To our knowledge, there is only one previous report of a patient with Cushing's syndrome caused by a nonsecreting adrenal pheochromocytoma. We now present a 54 year old female who developed sudden ectopic Cushing's syndrome in a previously diagnosed but apparently nonfunctioning adrenal incidentaloma.

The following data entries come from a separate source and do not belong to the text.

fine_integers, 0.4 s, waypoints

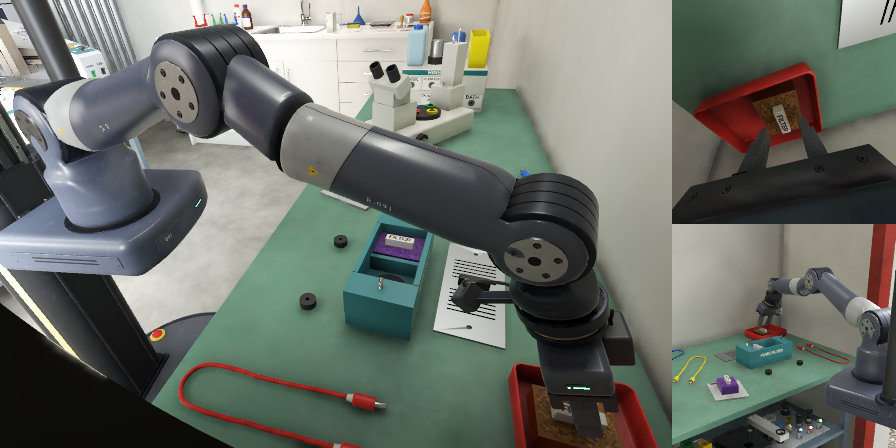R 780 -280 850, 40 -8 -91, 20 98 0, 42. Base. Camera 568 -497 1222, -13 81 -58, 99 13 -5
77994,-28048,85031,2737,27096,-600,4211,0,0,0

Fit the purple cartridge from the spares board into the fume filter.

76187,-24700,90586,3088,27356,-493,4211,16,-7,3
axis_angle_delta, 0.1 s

The incidentaloma was noted one year prior to her presentation with Cushing's syndrome. She was also evaluated by the authors in endocrine clinic four months after discovery of this lesion. Despite a search for signs and symptoms of Cushing's syndrome, none were identified. Seven months later the patient presented to an outlying hospital with rapid onset and worsening of swelling in her face, neck, and abdomen accompanied by a syncopal episode. Hypokalemia, hypertension, hyperglycemia, and Cushingoid habitus were noted. Her cortisol was 119 mcg/dl; her ACTH was 518 pg/dl (nl 9-52 pg/ml). A 24-hour urine free cortisol was elevated to 8479 ug/24 hr (nl 0-50 ug/24 hr). MRI of pituitary was negative and inferior petrosal sinus sampling did not reveal an elevated central to peripheral ratio after CRH stimulation. The ACTH appeared ectopic in origin. A CT scan chest/abdomen/pelvis was repeated and the mass had increased in size to 3.7 cm and the opposite adrenal was now noted to be hypertrophic. Urinary metanephrines and catecholamines were collected and levels were all within normal limits. During testing her clinical condition deteriorated rapidly with refractory hypertension and the development of psychosis. The patient underwent left adrenalectomy and a 3.5 cm tumor was removed. Pathologic examination was consistent with a pheochromocytoma. Immunostaining of the tumor showed focal staining for ACTH, and ACTH levels were undetectable on postoperative day one. Her hypokalemia, hyperglycemia,hypertension, edema, and psychosis all resolved within one week. In conclusion, we present a case of Cushing's syndrome due to a noncatecholamine secreting, ACTH producing pheochromocytoma. Her rapid clinical presentation implies that the biologic behavior of the tumor had changed from when it was first discovered and 2.5 cm in size. The explanation for this apparent transformation is unclear. One should be aware that while ACTH producing tumors of the adrenal are rare, it is possible that they can present without the usual biochemical markers for pheochromocytoma.